SEBI Sets New Milestones: One-Hour Settlement by 2024, Instant Settlement by 2025

The Securities and Exchange Board of India (SEBI) is making significant strides in the evolution of trade settlements in the Indian stock market. The regulator has announced plans to implement a one-hour trade settlement by March 2024 and aims to introduce instantaneous settlement by October 2024. This marks a progressive shift from the current T+1 settlement cycle, where trades are settled one day after the transaction.
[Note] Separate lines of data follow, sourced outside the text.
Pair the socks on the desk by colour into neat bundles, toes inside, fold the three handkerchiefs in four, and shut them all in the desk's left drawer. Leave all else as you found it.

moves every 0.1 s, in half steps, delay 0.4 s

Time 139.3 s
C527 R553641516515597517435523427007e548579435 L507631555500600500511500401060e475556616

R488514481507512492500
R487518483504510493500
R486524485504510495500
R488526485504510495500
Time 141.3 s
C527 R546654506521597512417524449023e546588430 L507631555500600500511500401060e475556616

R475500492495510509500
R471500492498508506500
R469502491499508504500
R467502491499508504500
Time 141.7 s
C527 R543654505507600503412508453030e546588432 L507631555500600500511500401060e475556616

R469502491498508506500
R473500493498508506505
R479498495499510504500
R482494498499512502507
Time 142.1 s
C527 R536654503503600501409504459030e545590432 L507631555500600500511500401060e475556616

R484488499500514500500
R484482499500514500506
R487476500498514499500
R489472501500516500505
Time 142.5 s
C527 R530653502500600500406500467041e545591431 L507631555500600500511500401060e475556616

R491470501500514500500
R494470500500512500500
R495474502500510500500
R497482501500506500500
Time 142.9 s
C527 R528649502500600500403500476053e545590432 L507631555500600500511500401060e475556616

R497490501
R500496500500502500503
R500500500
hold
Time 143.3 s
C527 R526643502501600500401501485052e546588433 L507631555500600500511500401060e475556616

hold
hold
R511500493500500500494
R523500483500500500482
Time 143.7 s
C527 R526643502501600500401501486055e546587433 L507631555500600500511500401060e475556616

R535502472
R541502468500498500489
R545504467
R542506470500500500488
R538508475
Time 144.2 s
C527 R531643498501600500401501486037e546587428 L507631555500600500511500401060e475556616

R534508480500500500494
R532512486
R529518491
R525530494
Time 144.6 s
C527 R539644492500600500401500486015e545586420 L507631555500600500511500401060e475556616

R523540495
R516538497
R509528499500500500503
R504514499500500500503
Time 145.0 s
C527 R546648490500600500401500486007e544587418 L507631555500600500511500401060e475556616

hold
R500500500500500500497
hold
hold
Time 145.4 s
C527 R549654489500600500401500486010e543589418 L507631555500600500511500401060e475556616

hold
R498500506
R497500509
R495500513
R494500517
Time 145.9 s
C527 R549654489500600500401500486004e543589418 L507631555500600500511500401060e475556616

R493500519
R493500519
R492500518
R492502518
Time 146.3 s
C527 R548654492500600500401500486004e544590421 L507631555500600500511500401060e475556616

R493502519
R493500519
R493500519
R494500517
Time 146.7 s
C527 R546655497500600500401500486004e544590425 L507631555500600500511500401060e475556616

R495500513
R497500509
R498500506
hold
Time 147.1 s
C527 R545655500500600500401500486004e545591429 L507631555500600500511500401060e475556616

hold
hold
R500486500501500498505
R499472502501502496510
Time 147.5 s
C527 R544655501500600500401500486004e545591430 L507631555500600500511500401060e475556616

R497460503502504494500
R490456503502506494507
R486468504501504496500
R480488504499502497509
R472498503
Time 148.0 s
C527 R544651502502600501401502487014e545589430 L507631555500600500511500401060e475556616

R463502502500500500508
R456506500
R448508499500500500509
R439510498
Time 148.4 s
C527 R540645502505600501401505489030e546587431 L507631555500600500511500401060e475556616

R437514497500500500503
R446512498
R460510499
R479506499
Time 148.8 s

Key Developments in Trade Settlements

  1. Transition to T+1 Settlement:
    • India transitioned to a T+1 settlement cycle from T+2, starting with bottom companies in terms of market capitalization and moving to top companies by the end of January. This change positioned India as the first jurisdiction globally to adopt the T+1 settlement cycle for all its scrips​​​​.
  2. One-Hour Settlement by March 2024:
    • SEBI Chairperson Madhabi Puri Buch announced the regulator’s plan to implement a one-hour trade settlement cycle by early next year. This move is seen as a stepping stone towards instantaneous settlement and is considered a significant technological advancement in the trading domain​​​​​​​​.
  3. Instantaneous Settlement by October 2024:
    • Following the implementation of the one-hour settlement, SEBI aims to introduce instantaneous settlement, where trades will be settled immediately. This will be a major breakthrough, making India one of the few countries with such a rapid settlement system​​​​.
  4. Impact on Market Participants:
    • The one-hour settlement system means shares will be credited to the demat account within an hour of the trade. For foreign investors, the instant trade settlement will be optional and not mandatory. This flexibility is expected to cater to the diverse needs of market participants​​​​.
  5. Potential Benefits:
    • The shift to faster settlement cycles is expected to release a significant amount of margin back into the system, increasing liquidity and reducing settlement failures. SEBI’s move is in line with global trends and aims to enhance the efficiency and attractiveness of the Indian stock market​​.

Conclusion

The move towards faster settlement cycles by SEBI is a landmark decision in the Indian financial markets, expected to enhance market efficiency, reduce risks, and provide greater flexibility to market participants. The implementation of one-hour and instantaneous settlements will position India at the forefront of global best practices in stock market operations. This change not only reflects SEBI’s commitment to leveraging technology for market advancements but also indicates a significant shift towards more investor-friendly practices in the Indian stock market.